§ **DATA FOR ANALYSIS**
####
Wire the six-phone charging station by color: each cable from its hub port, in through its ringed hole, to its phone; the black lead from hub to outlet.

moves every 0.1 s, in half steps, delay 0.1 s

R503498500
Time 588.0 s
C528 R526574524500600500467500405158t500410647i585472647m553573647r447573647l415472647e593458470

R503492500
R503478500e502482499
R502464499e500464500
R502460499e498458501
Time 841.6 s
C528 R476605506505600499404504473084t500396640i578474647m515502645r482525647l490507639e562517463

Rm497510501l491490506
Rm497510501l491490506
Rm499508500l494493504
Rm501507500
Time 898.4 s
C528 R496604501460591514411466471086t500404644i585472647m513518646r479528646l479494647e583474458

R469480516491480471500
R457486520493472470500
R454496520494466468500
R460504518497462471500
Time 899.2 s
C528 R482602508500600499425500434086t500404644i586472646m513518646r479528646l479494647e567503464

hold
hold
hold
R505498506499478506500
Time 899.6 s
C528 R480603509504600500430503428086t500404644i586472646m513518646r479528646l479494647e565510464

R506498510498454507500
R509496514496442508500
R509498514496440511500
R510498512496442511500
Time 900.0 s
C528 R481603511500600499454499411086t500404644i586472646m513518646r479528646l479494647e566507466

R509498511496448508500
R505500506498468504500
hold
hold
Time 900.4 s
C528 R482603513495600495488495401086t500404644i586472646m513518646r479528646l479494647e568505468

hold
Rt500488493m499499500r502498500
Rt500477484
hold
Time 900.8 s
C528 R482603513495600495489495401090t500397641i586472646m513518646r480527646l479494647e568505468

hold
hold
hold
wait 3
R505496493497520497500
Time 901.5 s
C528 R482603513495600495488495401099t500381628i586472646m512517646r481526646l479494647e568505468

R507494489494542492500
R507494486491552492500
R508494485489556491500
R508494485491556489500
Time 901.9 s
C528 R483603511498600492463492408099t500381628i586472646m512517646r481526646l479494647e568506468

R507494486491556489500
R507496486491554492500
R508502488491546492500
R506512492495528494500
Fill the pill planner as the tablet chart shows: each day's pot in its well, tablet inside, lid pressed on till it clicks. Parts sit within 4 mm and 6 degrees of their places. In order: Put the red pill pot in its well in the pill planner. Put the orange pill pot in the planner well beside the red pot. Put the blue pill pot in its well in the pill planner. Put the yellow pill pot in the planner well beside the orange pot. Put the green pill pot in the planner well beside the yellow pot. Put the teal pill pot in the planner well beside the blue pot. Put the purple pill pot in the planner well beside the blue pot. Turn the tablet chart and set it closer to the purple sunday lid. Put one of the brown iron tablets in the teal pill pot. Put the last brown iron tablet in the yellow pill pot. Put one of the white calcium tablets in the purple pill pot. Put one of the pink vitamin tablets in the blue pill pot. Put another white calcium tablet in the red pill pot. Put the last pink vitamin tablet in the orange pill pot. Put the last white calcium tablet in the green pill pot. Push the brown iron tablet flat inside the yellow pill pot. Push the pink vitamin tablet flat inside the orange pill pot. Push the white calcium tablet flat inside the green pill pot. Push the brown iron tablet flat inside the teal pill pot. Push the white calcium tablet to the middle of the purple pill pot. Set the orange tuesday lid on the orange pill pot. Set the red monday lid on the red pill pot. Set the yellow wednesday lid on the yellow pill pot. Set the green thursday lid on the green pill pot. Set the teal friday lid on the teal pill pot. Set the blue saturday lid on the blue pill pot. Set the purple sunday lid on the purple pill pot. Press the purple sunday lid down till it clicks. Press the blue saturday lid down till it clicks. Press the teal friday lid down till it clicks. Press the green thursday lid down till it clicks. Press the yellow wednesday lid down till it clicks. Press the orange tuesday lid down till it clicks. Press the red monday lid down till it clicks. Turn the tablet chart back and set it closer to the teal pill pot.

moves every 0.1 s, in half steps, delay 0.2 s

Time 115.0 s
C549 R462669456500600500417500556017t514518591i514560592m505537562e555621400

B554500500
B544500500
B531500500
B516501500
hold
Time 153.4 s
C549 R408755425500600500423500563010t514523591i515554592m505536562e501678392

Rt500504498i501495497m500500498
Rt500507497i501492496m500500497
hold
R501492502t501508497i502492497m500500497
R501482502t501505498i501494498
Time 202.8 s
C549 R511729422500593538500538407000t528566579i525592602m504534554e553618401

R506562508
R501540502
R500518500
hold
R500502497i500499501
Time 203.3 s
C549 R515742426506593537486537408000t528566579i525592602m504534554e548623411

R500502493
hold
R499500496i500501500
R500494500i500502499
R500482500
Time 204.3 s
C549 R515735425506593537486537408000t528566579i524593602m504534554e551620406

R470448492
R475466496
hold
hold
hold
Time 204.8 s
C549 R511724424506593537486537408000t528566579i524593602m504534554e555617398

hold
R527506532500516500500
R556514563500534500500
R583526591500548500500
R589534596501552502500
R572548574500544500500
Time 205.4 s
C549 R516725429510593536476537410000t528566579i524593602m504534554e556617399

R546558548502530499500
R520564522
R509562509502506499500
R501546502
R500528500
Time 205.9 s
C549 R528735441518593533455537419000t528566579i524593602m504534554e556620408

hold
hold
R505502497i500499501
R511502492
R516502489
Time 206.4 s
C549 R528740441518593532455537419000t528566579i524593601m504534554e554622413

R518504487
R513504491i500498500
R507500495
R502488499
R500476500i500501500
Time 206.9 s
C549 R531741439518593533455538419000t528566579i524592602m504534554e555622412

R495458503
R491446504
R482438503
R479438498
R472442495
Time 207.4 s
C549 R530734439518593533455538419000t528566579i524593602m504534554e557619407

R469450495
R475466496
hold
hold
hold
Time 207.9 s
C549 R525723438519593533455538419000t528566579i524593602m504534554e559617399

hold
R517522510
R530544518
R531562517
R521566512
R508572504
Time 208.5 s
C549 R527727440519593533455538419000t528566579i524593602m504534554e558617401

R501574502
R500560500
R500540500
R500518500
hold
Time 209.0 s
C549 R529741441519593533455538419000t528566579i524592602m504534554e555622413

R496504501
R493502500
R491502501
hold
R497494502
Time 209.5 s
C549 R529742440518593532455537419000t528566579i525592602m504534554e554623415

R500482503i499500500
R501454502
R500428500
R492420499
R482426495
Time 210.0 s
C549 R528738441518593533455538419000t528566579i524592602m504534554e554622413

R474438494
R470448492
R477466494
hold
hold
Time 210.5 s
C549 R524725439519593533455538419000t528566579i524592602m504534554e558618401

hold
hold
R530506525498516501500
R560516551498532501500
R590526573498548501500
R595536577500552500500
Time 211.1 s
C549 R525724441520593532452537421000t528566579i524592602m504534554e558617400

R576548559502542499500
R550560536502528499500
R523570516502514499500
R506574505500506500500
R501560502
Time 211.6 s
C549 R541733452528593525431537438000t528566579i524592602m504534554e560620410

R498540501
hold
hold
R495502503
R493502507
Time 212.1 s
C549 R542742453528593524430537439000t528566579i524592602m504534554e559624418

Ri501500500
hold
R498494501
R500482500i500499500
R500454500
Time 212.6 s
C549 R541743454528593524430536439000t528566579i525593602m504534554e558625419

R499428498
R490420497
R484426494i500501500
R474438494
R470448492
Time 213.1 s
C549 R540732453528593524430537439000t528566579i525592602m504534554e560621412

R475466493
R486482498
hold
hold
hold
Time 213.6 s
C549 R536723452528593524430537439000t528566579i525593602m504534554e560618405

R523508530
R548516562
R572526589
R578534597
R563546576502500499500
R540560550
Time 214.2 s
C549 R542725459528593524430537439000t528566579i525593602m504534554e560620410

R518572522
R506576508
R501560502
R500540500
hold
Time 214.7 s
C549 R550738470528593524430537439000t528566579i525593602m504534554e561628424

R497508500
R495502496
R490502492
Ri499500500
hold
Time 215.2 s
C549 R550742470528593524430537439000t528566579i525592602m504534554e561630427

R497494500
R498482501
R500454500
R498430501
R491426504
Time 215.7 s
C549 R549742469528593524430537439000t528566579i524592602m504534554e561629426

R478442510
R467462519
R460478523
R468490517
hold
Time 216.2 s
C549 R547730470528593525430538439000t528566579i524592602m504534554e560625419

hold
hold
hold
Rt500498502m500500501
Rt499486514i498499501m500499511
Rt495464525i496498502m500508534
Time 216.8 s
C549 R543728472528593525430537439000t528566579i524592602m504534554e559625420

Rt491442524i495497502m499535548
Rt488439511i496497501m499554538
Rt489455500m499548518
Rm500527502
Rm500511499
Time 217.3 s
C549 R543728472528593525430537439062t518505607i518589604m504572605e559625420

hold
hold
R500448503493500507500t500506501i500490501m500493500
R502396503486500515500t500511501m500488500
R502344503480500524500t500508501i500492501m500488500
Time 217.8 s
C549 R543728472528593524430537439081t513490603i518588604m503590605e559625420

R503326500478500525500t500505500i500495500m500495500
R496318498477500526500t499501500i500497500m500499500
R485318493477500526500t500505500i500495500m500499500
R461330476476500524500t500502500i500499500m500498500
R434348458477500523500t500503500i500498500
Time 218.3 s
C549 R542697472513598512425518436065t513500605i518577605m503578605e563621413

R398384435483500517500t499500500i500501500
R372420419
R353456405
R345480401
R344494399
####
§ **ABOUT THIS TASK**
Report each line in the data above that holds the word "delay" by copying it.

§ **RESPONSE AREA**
moves every 0.1 s, in half steps, delay 0.1 s
moves every 0.1 s, in half steps, delay 0.2 s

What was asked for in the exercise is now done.